Капрал Георге Виеру, невысокий худощавый парень двадцати трех лет, читал письмо из дома.

«…А еще сообщаю, что Мэриука уехала в Бухарест. Она вышла замуж за сына господина Догару, помнишь, он прихрамывал на левую ногу и в армию его не взяли. Мэриука приходила перед отъездом попрощаться. Вспомнили тебя, поплакали. У них в семье большое несчастье, мы тебе уже писали, на фронте погиб отец. А неделю назад младший брат Петре попал под немецкий грузовик, и теперь у него отнялись ноги. На этом писать заканчиваю. Береги себя, Георге, когда стреляют, из окопа не высовывайся. Я молюсь за тебя каждый день, и мама тоже. Все целуем тебя. Твоя сестра Аглая. Тебе привет от Джэорджике и Летиции».

— Что раскис, Георге?

— А, это ты, Берческу.. — Виеру подвинулся, освобождая место для товарища.

Берческу мельком взглянул на письмо, которое Виеру все еще держал развернутым, и спросил:

— От Мэриуки?

— М-м… — промычал неопределенно Георге и спрятал письмо в карман.

— Закуришь? — протянул Берческу помятую пачку дешевых сигарет.

— Давай…

Покурили, помолчали. Берческу искоса поглядывал на Виеру — тот был явно не в себе.

— Все, нет Мэриуки, — наконец проговорил Георге и, поперхнувшись сигаретным дымом, закашлялся.

— Что, умерла? — встревожился Берческу.

— Вышла замуж.

— За кого?

— Ну не за меня же! — вскочил Виеру и нырнул в блиндаж.

Через пару минут за ним последовал и Берческу.

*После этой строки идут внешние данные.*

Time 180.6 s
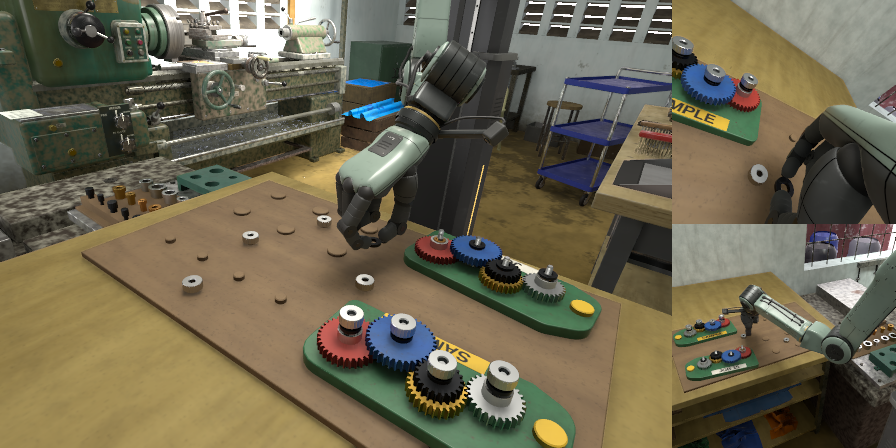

Виеру ничком лежал на нарах, закинув руки за голову, и подозрительно влажными глазами пристально всматривался в бревенчатый накат потолка.

— Кхм! — прокашлялся с порога Берческу.

Виеру скосил на него глаза и отвернулся к стене.

— Георге… — голос Берческу слегка подрагивал. — Ты это… ну, в общем, не переживай. Война закончится, ты молодой, найдешь себе.

— Берческу! — Виеру резко поднялся, схватил товарища за руку. — Давай уйдем! Домой.

— Ты что, Георге! — Берческу даже побледнел. — Поймают — пули не миновать. Здесь хоть надежда на солдатское счастье…

— Уйду сам… — Виеру скривился, словно от зубной боли. — Ничего я уже не боюсь, Берческу. Не могу! Не хочу! Три года в окопах. Ради чего? Немцы нас хуже скотины считают. А свои? Вчера капитан Симонеску избил денщика до полусмерти только за то, что тот нечаянно прожег утюгом дыру на его бриджах. А тебе, а мне мало доставалось?

— Да оно-то так… — Берческу мрачно смотрел в пол. — Я тоже об этом думал…

Ночью роту, в которой служил капрал Виеру, подняли по тревоге, усадили в грузовики и отправили в неизвестном направлении. Солдаты терялись в догадках, но подупавшее за время многодневного сидения в окопах настроение улучшилось — роту явно увозили в сторону, противоположную линии фронта.

Два последующих за этим дня солдаты, не покладая рук, трудились в качестве плотников — сколачивали фанерные макеты танков и пушек, красили в защитный цвет. На третий день макеты начали устанавливать на хорошо оборудованные и замаскированные позиции, откуда немцы спешно убирали танки, противотанковые орудия и тяжелые минометы. Еще через день макеты спешно перебросили в другое место, а на позиции возвратили ту же технику…

Георге старательно обтесывал длинную жердь — ствол пушки-макета. Работа спорилась, время бежало незаметно; пряный дух свежей щепы приятно щекотал ноздри, и капрал пьянел от такого мирного, уже подзабытого запаха. Рядом, что-то мурлыча под нос, трудился и обнаженный до пояса Берческу — полуденное солнце припекало не на шутку.